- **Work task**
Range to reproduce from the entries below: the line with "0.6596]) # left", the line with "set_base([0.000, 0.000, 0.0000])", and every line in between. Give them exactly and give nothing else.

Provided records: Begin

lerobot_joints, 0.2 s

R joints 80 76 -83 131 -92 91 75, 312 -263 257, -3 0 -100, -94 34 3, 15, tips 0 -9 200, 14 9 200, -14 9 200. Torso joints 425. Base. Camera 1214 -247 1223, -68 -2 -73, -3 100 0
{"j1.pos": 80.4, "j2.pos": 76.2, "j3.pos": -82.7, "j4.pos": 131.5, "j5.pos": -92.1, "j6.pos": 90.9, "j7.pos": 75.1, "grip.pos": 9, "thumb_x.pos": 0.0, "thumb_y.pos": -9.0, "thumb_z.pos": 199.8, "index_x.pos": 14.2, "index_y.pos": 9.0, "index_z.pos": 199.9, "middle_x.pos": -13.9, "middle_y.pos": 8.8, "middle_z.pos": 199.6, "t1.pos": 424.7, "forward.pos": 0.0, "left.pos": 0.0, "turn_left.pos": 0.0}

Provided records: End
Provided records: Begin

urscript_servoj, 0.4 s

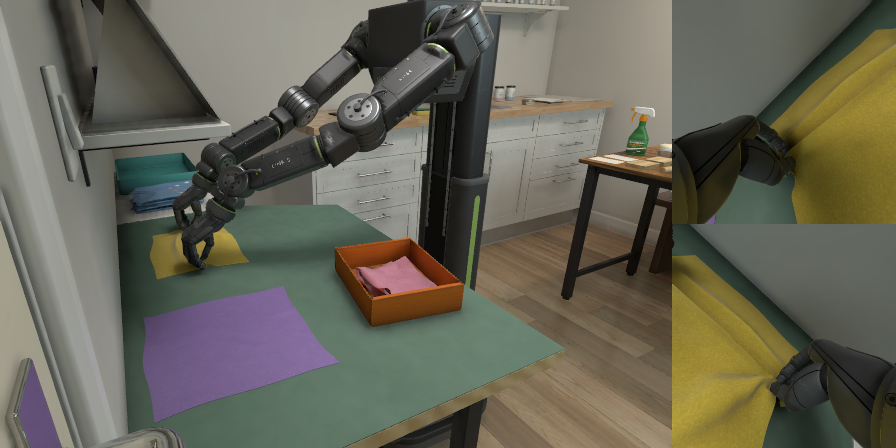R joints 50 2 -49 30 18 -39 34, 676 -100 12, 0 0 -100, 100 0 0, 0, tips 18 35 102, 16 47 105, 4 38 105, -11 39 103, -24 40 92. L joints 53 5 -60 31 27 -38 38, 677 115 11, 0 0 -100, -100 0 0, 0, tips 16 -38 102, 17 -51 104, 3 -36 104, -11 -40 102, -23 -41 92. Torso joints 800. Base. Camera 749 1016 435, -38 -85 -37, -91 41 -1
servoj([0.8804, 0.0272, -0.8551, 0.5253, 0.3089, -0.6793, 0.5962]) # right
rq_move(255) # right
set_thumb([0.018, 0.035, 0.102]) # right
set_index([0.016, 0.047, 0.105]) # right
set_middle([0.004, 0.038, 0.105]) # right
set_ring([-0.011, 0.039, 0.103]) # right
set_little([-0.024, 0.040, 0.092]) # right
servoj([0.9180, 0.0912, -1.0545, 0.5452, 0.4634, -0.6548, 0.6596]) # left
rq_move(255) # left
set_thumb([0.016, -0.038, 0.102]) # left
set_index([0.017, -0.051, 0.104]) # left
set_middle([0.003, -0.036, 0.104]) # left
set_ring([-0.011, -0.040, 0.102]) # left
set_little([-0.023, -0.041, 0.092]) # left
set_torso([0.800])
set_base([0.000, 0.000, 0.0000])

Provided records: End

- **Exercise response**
servoj([0.9180, 0.0912, -1.0545, 0.5452, 0.4634, -0.6548, 0.6596]) # left
rq_move(255) # left
set_thumb([0.016, -0.038, 0.102]) # left
set_index([0.017, -0.051, 0.104]) # left
set_middle([0.003, -0.036, 0.104]) # left
set_ring([-0.011, -0.040, 0.102]) # left
set_little([-0.023, -0.041, 0.092]) # left
set_torso([0.800])
set_base([0.000, 0.000, 0.0000])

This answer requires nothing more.